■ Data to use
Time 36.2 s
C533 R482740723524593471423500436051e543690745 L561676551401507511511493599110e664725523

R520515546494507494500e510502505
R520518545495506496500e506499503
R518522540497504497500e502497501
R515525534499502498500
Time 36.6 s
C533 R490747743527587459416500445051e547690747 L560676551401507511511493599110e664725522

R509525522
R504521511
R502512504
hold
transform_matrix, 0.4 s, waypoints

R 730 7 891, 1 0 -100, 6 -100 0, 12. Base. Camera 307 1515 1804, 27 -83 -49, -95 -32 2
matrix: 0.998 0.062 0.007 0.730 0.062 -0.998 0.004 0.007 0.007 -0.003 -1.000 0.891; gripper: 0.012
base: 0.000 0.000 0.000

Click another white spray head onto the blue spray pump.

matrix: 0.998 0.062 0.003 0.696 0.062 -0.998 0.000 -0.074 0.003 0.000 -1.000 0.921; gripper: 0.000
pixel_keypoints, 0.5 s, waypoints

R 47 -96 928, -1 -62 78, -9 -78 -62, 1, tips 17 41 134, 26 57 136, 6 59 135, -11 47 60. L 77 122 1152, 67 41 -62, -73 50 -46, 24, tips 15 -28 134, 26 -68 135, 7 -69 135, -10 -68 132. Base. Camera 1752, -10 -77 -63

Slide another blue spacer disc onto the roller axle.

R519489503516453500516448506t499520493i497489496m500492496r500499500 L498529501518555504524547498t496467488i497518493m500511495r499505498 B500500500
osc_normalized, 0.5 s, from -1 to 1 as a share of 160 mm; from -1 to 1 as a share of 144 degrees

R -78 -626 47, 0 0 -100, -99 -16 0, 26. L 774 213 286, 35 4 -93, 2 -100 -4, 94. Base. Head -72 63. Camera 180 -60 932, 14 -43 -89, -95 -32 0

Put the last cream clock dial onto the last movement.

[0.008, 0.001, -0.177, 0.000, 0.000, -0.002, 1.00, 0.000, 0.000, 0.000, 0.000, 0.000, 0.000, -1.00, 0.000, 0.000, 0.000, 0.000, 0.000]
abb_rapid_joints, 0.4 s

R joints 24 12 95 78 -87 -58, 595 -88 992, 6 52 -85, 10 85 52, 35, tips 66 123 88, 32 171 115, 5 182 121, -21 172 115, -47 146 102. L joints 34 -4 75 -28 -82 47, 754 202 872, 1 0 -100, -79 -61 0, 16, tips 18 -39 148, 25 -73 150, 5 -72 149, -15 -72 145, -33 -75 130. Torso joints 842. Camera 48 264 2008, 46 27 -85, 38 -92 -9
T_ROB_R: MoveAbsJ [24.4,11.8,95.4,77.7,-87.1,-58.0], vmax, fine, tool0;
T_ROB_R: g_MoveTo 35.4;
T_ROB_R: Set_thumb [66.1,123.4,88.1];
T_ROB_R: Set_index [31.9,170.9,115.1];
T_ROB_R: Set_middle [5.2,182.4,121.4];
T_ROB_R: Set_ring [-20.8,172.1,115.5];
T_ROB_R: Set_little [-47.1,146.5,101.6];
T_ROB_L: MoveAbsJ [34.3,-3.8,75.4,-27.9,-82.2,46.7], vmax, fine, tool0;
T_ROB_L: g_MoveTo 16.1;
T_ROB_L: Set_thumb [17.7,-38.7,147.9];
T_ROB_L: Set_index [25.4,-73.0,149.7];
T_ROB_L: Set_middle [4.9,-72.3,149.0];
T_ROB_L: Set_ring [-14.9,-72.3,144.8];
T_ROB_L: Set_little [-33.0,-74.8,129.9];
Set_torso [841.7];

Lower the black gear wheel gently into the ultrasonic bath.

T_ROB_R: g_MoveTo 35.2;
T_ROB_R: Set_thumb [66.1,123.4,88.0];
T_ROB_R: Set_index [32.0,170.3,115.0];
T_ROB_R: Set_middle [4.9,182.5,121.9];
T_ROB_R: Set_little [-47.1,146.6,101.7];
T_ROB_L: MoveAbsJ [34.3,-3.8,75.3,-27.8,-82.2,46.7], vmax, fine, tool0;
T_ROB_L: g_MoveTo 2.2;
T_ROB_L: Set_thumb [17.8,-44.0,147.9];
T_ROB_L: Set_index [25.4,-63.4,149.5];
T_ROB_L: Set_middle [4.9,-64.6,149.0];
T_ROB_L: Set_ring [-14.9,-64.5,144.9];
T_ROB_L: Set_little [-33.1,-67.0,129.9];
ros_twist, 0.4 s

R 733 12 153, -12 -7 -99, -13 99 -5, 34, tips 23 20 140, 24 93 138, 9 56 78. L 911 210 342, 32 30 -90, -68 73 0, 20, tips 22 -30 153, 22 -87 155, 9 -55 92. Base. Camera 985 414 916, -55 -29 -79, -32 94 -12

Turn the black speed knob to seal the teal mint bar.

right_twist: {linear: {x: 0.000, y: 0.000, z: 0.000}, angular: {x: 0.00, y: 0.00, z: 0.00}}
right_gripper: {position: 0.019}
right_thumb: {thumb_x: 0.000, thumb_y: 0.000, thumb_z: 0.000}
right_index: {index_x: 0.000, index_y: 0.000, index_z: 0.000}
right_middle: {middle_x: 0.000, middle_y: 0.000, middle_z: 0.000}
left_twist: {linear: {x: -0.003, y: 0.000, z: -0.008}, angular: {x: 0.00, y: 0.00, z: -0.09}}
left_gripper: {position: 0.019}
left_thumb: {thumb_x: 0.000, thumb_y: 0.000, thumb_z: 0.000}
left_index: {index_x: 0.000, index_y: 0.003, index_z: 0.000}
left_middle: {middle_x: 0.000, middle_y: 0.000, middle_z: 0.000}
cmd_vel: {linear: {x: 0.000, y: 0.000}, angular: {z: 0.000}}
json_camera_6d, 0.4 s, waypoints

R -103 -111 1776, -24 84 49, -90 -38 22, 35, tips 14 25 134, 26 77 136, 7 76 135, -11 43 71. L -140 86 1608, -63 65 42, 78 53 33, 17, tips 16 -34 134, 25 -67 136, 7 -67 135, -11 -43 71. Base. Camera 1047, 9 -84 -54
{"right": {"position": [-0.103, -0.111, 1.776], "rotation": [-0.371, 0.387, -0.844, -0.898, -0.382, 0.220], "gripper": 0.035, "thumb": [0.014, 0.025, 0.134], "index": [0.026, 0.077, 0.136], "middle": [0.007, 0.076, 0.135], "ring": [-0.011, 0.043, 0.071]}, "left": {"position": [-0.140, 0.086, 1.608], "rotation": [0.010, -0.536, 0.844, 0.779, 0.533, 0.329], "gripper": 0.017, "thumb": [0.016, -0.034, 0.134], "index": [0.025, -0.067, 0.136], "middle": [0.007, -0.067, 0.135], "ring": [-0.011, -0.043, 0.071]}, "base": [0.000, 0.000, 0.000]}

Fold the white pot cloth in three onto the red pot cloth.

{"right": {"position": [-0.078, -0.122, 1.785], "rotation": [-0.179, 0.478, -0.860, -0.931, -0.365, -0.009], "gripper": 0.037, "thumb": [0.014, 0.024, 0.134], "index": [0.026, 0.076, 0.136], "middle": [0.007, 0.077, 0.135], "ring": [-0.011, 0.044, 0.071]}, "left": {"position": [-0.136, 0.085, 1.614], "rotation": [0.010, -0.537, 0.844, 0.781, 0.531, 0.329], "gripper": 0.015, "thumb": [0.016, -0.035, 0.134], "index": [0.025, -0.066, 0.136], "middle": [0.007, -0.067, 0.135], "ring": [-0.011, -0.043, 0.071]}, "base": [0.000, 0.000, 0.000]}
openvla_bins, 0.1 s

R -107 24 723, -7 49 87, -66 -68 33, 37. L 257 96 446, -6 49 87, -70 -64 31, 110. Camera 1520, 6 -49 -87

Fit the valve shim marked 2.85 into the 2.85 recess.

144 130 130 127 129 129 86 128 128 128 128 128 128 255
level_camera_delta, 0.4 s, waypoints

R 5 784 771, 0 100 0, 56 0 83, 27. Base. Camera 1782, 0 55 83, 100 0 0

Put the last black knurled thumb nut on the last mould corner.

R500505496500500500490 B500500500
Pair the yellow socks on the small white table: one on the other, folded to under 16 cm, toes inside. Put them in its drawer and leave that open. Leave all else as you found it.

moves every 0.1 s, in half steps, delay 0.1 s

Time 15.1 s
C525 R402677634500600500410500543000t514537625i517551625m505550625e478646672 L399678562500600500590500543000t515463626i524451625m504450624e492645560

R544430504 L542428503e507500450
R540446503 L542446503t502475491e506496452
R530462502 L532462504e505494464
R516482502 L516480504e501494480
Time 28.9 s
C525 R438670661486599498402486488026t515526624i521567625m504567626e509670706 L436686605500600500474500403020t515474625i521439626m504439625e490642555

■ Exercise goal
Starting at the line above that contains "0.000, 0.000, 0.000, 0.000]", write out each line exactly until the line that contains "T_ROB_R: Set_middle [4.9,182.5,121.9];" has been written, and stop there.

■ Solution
[0.008, 0.001, -0.177, 0.000, 0.000, -0.002, 1.00, 0.000, 0.000, 0.000, 0.000, 0.000, 0.000, -1.00, 0.000, 0.000, 0.000, 0.000, 0.000]
abb_rapid_joints, 0.4 s

R joints 24 12 95 78 -87 -58, 595 -88 992, 6 52 -85, 10 85 52, 35, tips 66 123 88, 32 171 115, 5 182 121, -21 172 115, -47 146 102. L joints 34 -4 75 -28 -82 47, 754 202 872, 1 0 -100, -79 -61 0, 16, tips 18 -39 148, 25 -73 150, 5 -72 149, -15 -72 145, -33 -75 130. Torso joints 842. Camera 48 264 2008, 46 27 -85, 38 -92 -9
T_ROB_R: MoveAbsJ [24.4,11.8,95.4,77.7,-87.1,-58.0], vmax, fine, tool0;
T_ROB_R: g_MoveTo 35.4;
T_ROB_R: Set_thumb [66.1,123.4,88.1];
T_ROB_R: Set_index [31.9,170.9,115.1];
T_ROB_R: Set_middle [5.2,182.4,121.4];
T_ROB_R: Set_ring [-20.8,172.1,115.5];
T_ROB_R: Set_little [-47.1,146.5,101.6];
T_ROB_L: MoveAbsJ [34.3,-3.8,75.4,-27.9,-82.2,46.7], vmax, fine, tool0;
T_ROB_L: g_MoveTo 16.1;
T_ROB_L: Set_thumb [17.7,-38.7,147.9];
T_ROB_L: Set_index [25.4,-73.0,149.7];
T_ROB_L: Set_middle [4.9,-72.3,149.0];
T_ROB_L: Set_ring [-14.9,-72.3,144.8];
T_ROB_L: Set_little [-33.0,-74.8,129.9];
Set_torso [841.7];

Lower the black gear wheel gently into the ultrasonic bath.

T_ROB_R: g_MoveTo 35.2;
T_ROB_R: Set_thumb [66.1,123.4,88.0];
T_ROB_R: Set_index [32.0,170.3,115.0];
T_ROB_R: Set_middle [4.9,182.5,121.9];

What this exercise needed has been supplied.